I've been researching Bayesian linear regression. I'm confused about the following example.
Given the model:
$${\bf y} = {\bf \beta}{\bf X} + \bf{\epsilon} $$
Assuming that ${\bf \epsilon} \sim N(0, \phi I)$ and $p(\beta, \phi) \propto \frac{1}{\phi}$, we have:
$$p(\beta|\phi, {\bf y}) \sim N(({\bf X}^{\text{T}}{\bf X})^{-1}{\bf X}^{\text{T}}{\bf y}, \phi ({\bf X}^{\text{T}}{\bf X})^{-1})$$
How was $p(\beta|\phi, {\bf y})$ determined?
Your final formula is missing a left parenthesis.

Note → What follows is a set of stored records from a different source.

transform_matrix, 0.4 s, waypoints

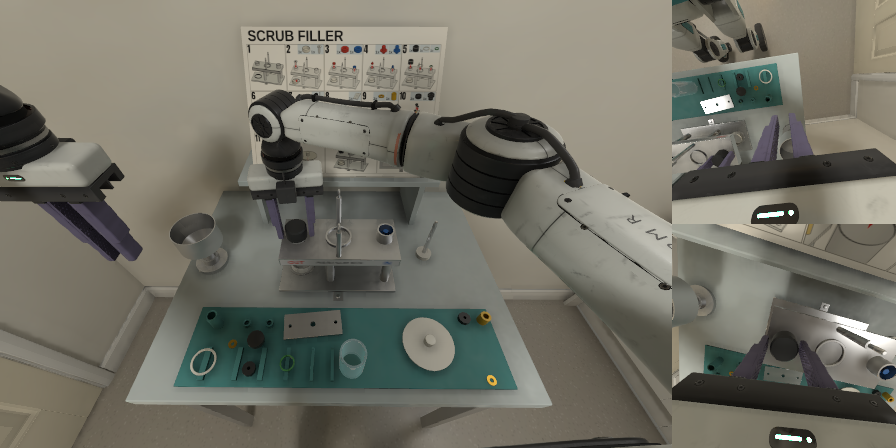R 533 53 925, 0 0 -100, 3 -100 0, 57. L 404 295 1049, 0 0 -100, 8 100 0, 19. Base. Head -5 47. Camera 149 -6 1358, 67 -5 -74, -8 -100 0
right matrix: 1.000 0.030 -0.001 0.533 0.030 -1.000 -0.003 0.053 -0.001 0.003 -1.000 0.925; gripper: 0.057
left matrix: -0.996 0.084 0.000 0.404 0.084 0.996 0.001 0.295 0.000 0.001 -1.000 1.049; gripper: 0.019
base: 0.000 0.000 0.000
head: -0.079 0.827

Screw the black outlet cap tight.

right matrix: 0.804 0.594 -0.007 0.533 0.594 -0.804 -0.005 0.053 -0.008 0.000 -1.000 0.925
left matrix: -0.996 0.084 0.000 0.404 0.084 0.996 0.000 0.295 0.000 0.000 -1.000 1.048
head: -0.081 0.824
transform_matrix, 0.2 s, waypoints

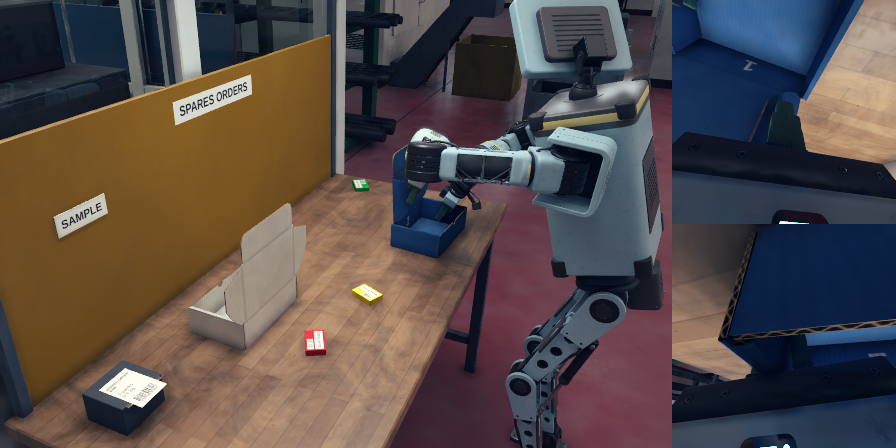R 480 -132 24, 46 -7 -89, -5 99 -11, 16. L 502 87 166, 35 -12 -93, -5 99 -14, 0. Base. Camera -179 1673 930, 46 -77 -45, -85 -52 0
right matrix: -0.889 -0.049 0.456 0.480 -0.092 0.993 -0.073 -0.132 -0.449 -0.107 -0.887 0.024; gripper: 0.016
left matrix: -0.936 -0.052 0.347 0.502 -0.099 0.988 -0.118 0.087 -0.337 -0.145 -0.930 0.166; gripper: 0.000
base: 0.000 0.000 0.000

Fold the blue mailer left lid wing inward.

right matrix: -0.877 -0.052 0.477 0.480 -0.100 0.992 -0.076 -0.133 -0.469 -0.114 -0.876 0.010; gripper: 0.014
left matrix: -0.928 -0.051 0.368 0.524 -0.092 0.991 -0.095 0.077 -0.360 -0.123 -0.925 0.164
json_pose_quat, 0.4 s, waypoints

This is a standard problem that requires no difficult work. The wikipedia page on Bayesian regression solves a harder problem; you should be able to use the same trick (which is basically just a form of completing the square, since you want it in terms of $(\beta - m)' V^{-1} (\beta - m)$ for some $m$ and $V$), with fewer terms to worry about. That is, you get to something like this:
\begin{align}(\mathbf{y}- \mathbf{X} \boldsymbol\beta)^{\rm T}(\mathbf{y}- \mathbf{X} \boldsymbol\beta)&= (\boldsymbol\beta - \hat{\boldsymbol\beta})^{\rm T}(\mathbf{X}^{\rm T}\mathbf{X})(\boldsymbol\beta - \hat{\boldsymbol\beta}) + \mathbf{S} \end{align}
where
\begin{align}\mathbf{S} = (\mathbf{y}- \mathbf{X} \hat{\boldsymbol\beta})^{\rm T}(\mathbf{y}- \mathbf{X} \hat{\boldsymbol\beta})\end{align}
in the exponent.
See also the references at the wikipedia article.
If this is for some subject, please mark it as homework.